In their own investigations, the researchers came to the surprising conclusion that plastic pollution does not necessarily have to be bad for soil and plants. "At first glance, the entry of plastic particles can actually have a positive effect, for example because the aeration of the soil or the transport of water is improved," says Rillig. "It was difficult for us to digest at first."

But that's no reason for the biologist to give the all-clear. “We have to move away from the purely ecotoxicological perspective – is that harmful? – towards a global perspective: how is the earth system changing overall. And: Is that desirable?” In view of the diverse uses of plastics and their extreme longevity, the flood of plastic will probably not be able to be stopped, at least for the foreseeable future. This means that long-term effects on ecosystems can also be expected.

Researchers from Switzerland recently provided the first evidence that forest trees absorb the plastic from the soil, i.e. store it in their tissue. They examined one to two-year-old seedlings of birch, spruce and sessile oak after the lowest roots had been in a solution containing tiny polystyrene nanoparticles for a few days. In fact, the scientists later found the plastic particles in the higher parts of the plant.

The researchers found significant amounts of plastic particles, especially in the trunk of the birch, which consumes a lot of water. "Normally everything that needs to go up in a tree is transported with the transpiration flow via the wood body, the xylem," explains study leader Arthur Gessler from the Swiss Federal Institute for Forest, Snow and Landscape Research (WSL). "We therefore assume that the nanoplastic is also transported in this way."

The researchers cannot currently answer whether the plastic pollution damages the trees. The amounts ingested were very small, explains Gessler. "But if trees are exposed to these concentrations for years, a significant transport and consequently accumulation in the leaves, trunk and branches must be expected." The nanoparticles are small enough to interact with the cell membranes to kick, explains the ecologist. "Once they are in the cells, it is conceivable that they interact with the organelles and in this way influence photosynthesis, for example."

The consequences for the plants still have to be examined in more detail. It is conceivable that plastic pollution is an additional burden on forests, which are already under severe pressure from climate change.

Ultimately, the plastic could also end up in humans via contamination of plants. In experiments with rice plants, Chinese researchers demonstrated that the roots of the plantlets absorb the particles and transport them to the upper parts of the plant. Is the consumption of plastic-contaminated plants problematic for humans? There is no clear answer to this question.

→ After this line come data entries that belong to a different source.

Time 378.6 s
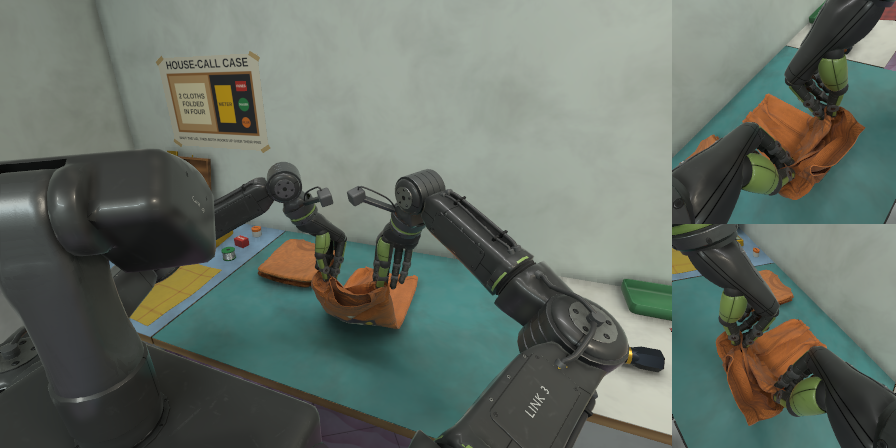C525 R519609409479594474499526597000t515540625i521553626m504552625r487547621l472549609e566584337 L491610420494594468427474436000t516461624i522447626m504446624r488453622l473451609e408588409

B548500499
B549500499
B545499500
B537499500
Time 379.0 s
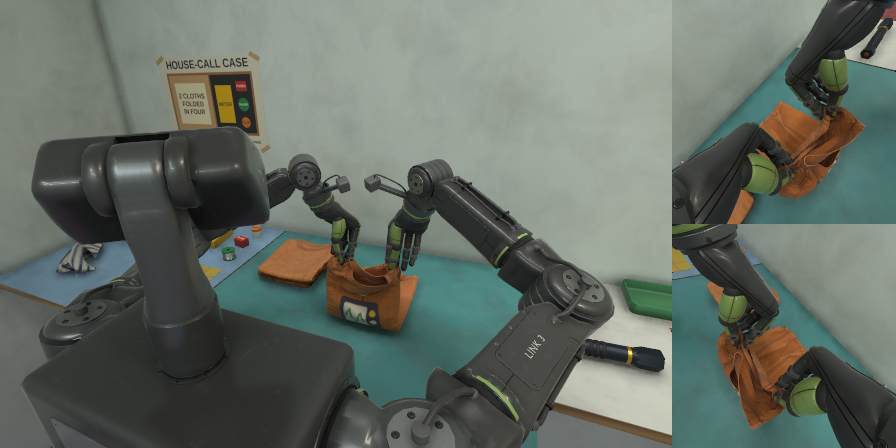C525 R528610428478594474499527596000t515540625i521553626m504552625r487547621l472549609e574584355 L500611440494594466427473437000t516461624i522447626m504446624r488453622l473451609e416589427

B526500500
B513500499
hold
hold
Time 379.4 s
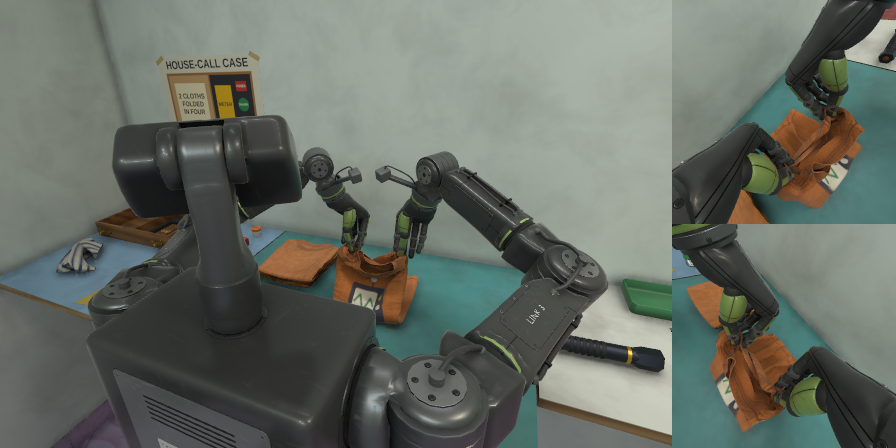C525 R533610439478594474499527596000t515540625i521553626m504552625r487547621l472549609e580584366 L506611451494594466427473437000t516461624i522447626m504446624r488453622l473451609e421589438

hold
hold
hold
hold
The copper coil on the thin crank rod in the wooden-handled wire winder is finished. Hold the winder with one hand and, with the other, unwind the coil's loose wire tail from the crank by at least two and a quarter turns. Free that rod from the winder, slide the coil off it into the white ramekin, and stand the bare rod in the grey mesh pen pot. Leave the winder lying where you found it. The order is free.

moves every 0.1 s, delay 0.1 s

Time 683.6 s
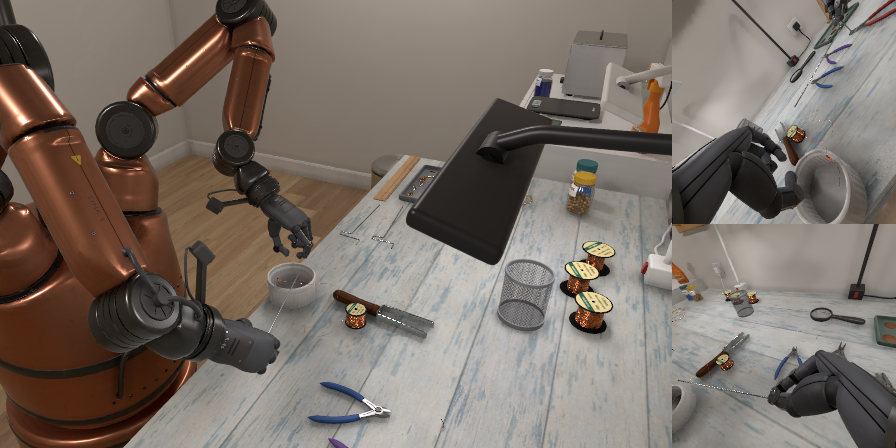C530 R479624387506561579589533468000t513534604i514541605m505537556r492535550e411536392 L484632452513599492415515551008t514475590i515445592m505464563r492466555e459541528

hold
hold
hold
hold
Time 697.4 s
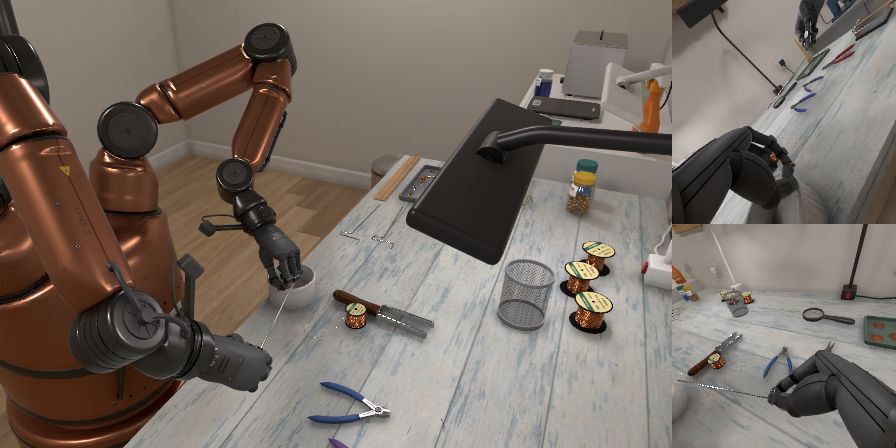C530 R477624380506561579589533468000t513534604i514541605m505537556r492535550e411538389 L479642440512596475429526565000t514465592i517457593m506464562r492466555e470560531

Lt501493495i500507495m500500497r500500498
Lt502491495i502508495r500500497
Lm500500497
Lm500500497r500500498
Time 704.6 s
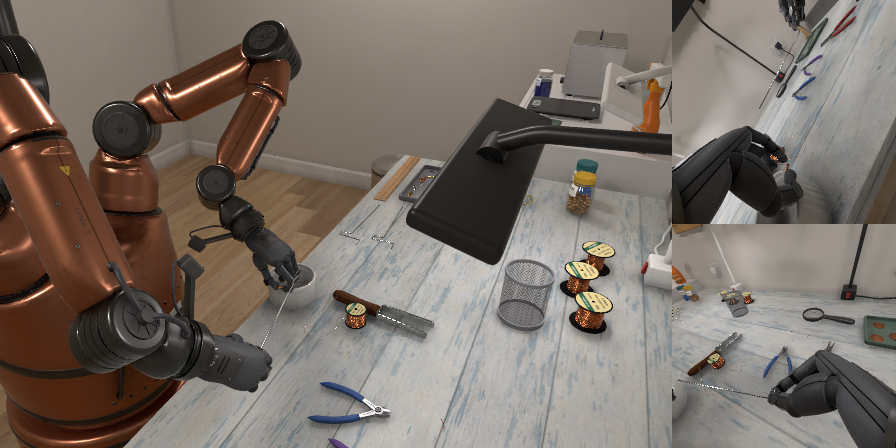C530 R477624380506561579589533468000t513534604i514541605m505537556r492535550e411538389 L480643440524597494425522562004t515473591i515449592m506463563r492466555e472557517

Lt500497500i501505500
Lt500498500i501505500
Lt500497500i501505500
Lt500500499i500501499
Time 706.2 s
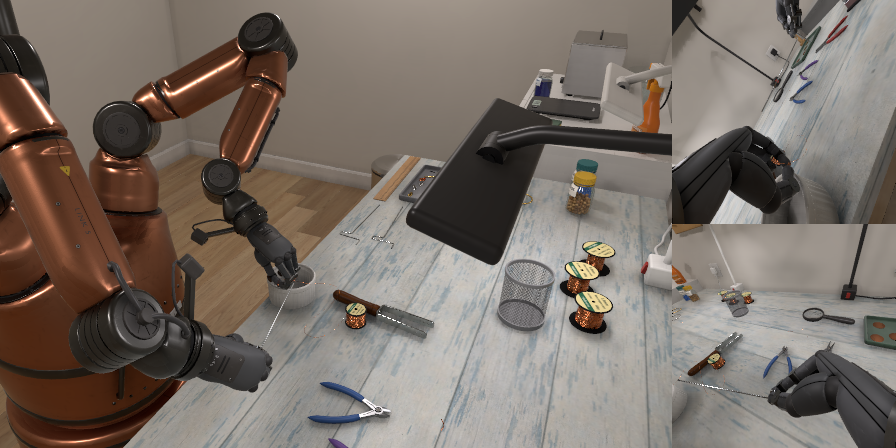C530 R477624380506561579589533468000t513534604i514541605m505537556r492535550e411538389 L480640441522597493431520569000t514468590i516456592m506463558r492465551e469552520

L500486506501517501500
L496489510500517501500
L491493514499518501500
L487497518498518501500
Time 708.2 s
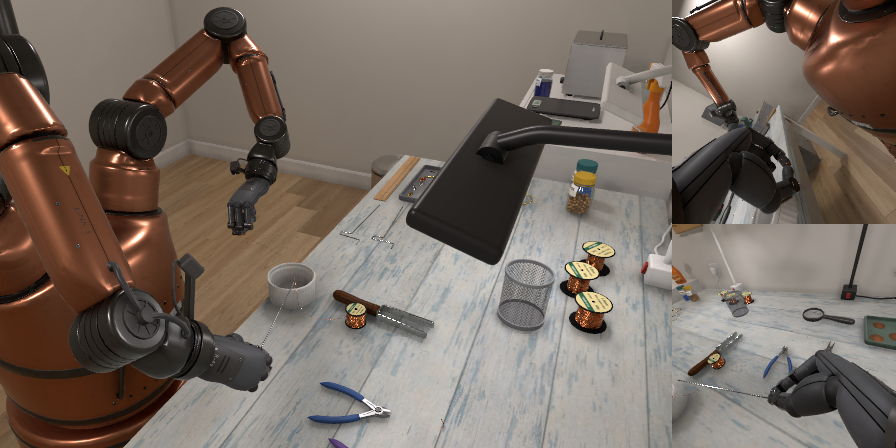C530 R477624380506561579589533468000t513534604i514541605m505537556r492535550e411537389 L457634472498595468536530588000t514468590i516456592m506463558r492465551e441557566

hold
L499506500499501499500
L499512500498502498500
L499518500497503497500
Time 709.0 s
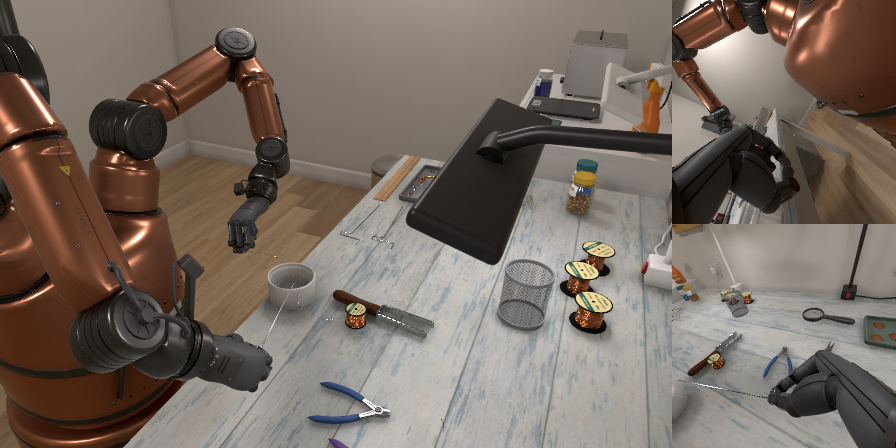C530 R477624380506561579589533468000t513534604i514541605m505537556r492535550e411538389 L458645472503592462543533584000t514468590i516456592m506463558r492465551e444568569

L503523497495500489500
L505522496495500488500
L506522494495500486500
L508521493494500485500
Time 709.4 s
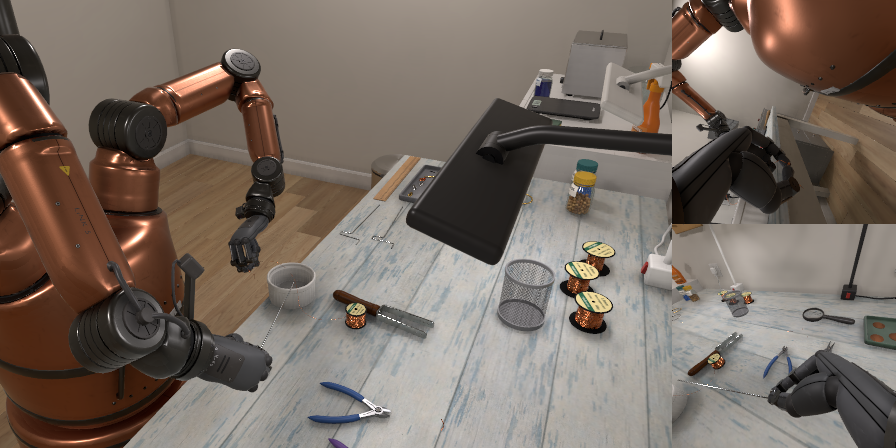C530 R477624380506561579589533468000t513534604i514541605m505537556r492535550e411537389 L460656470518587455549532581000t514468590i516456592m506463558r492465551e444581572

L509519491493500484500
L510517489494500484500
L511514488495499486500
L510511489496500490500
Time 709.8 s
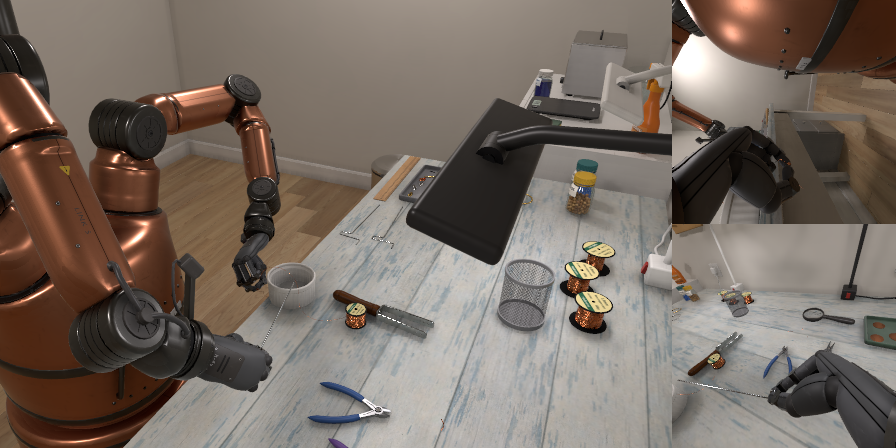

Rillig points out that the particles also reach field plants via the air and can possibly get into the body this way alone. In addition, the plastics can contain various additives that are harmful to health or the environment, such as flame retardants and stabilizers. The problem might not then be the intake of the microplastic itself, but the toxic substances associated with it. Of particular concern in this context is microplastics from tire abrasion, which, according to the Federal Environment Agency (UBA), is the largest source of plastic emissions into the environment. This means that numerous toxic substances such as zinc, lead or cadmium are released into the environment.

Most of the work to date on uptake in plants is laboratory testing. Even if the concentrations of plastic used correspond to those found in the field, the conditions are artificial. The plants are usually grown in a so-called hydroponic culture, in which their roots are immersed in an aqueous solution to which the plastic particles have been added. "These are pretty unrealistic scenarios," admits Matthias Rillig. "The microparticles stick everywhere in the soil, the amounts absorbed are likely to be lower than in laboratory experiments."

Direct measurements of microplastics in plants outdoors are currently difficult if not impossible - there are simply no reliable methods. After all, microplastics can be detected microscopically with great effort. There are currently no established measurement methods for the much smaller nanoplastic particles.